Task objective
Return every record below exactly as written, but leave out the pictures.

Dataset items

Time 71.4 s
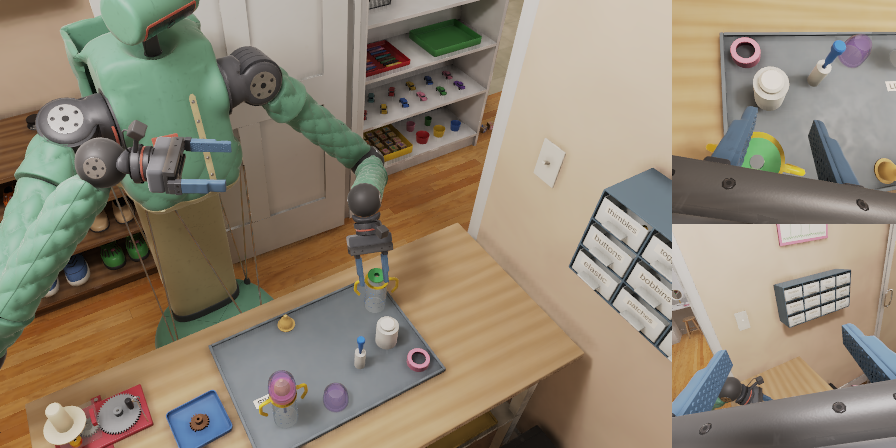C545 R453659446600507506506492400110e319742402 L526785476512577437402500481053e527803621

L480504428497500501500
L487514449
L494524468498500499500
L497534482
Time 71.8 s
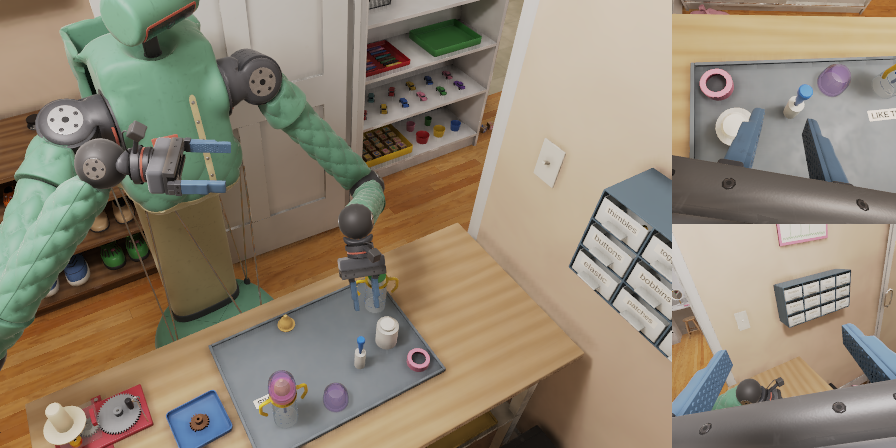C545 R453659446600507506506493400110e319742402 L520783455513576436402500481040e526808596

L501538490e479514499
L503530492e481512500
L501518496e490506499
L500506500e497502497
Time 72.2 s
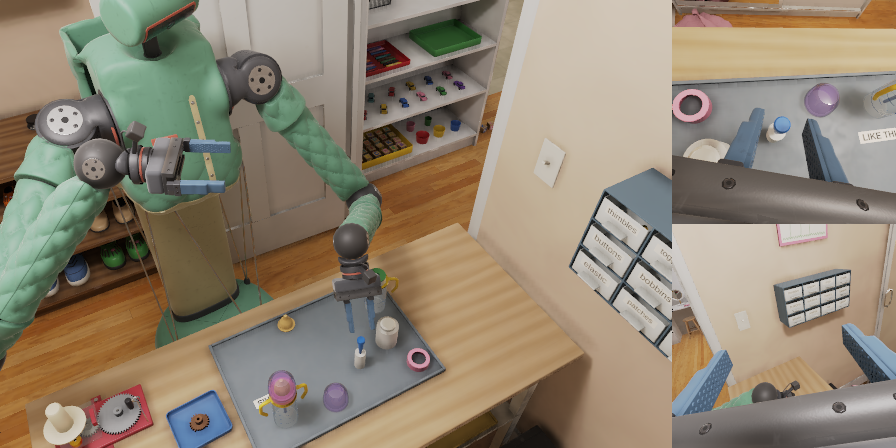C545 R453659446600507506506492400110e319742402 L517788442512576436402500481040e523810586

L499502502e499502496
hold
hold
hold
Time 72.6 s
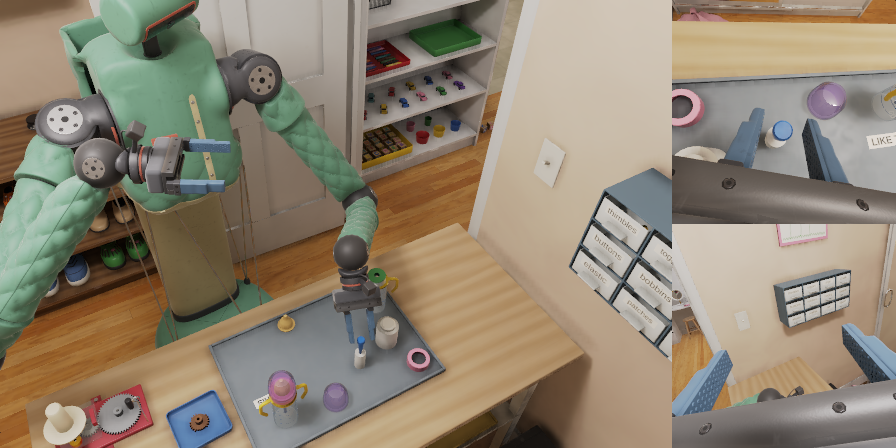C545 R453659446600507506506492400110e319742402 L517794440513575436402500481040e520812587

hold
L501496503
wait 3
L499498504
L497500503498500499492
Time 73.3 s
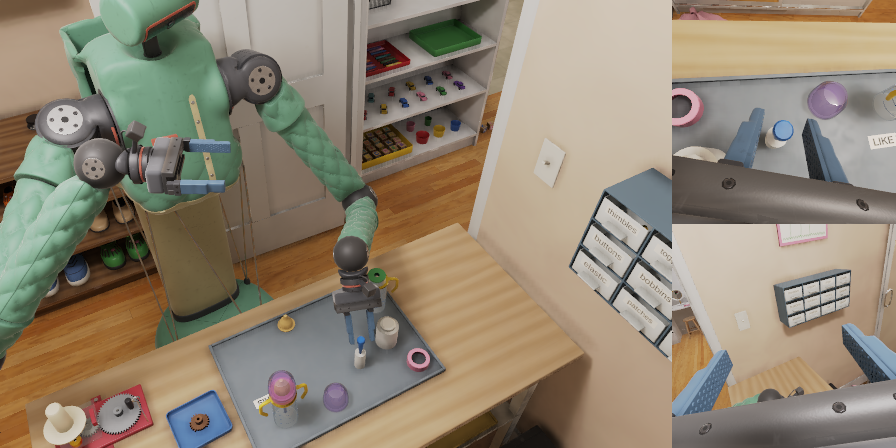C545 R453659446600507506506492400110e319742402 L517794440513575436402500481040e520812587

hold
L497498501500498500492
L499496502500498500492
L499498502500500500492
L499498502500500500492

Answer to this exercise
Time 71.4 s
C545 R453659446600507506506492400110e319742402 L526785476512577437402500481053e527803621

L480504428497500501500
L487514449
L494524468498500499500
L497534482
Time 71.8 s
C545 R453659446600507506506493400110e319742402 L520783455513576436402500481040e526808596

L501538490e479514499
L503530492e481512500
L501518496e490506499
L500506500e497502497
Time 72.2 s
C545 R453659446600507506506492400110e319742402 L517788442512576436402500481040e523810586

L499502502e499502496
hold
hold
hold
Time 72.6 s
C545 R453659446600507506506492400110e319742402 L517794440513575436402500481040e520812587

hold
L501496503
wait 3
L499498504
L497500503498500499492
Time 73.3 s
C545 R453659446600507506506492400110e319742402 L517794440513575436402500481040e520812587

hold
L497498501500498500492
L499496502500498500492
L499498502500500500492
L499498502500500500492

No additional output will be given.